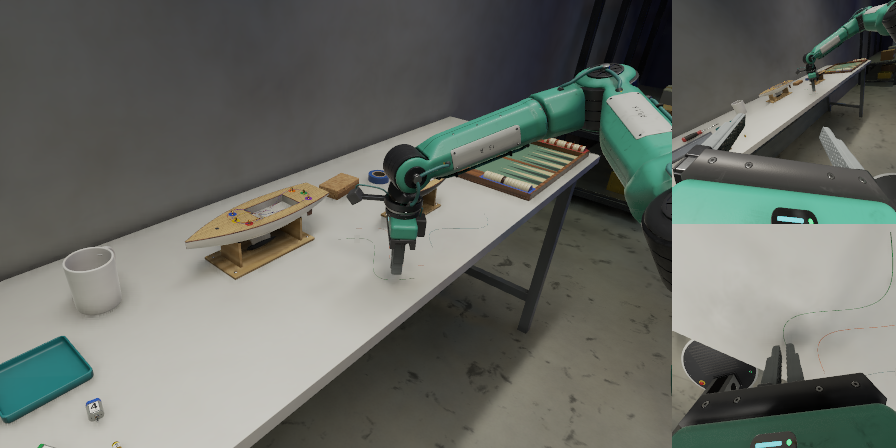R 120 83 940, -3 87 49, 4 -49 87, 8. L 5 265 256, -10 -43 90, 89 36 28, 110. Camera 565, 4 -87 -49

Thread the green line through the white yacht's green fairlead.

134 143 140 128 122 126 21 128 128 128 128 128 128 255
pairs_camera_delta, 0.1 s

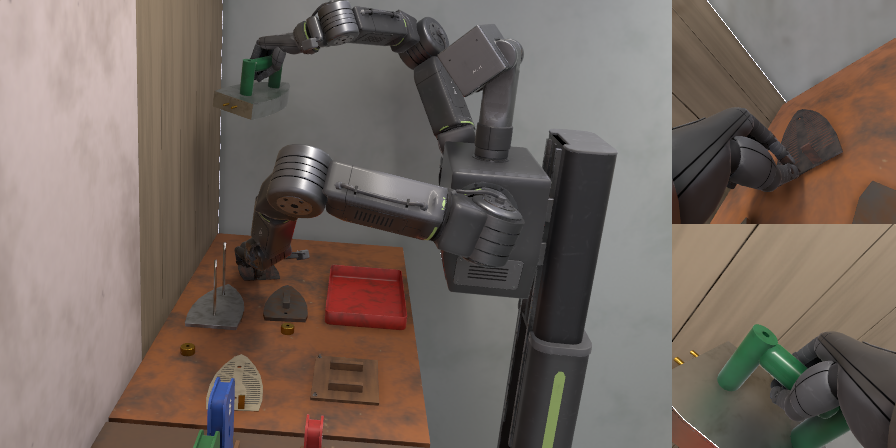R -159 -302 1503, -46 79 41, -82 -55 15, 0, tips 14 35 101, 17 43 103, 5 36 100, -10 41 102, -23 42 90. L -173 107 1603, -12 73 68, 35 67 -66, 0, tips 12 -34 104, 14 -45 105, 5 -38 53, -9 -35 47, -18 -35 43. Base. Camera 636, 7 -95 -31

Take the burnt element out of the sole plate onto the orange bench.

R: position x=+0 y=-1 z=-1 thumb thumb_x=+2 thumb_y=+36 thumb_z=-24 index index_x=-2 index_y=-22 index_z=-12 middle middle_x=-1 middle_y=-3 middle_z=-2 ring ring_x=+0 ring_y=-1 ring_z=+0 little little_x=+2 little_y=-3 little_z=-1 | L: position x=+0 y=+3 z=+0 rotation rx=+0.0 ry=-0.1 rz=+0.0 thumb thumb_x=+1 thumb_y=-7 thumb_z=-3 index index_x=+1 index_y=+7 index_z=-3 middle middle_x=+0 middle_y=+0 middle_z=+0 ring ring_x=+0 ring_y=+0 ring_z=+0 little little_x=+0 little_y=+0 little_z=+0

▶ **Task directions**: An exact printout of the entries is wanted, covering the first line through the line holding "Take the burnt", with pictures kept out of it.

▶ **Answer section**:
R 120 83 940, -3 87 49, 4 -49 87, 8. L 5 265 256, -10 -43 90, 89 36 28, 110. Camera 565, 4 -87 -49

Thread the green line through the white yacht's green fairlead.

134 143 140 128 122 126 21 128 128 128 128 128 128 255
pairs_camera_delta, 0.1 s

R -159 -302 1503, -46 79 41, -82 -55 15, 0, tips 14 35 101, 17 43 103, 5 36 100, -10 41 102, -23 42 90. L -173 107 1603, -12 73 68, 35 67 -66, 0, tips 12 -34 104, 14 -45 105, 5 -38 53, -9 -35 47, -18 -35 43. Base. Camera 636, 7 -95 -31

Take the burnt element out of the sole plate onto the orange bench.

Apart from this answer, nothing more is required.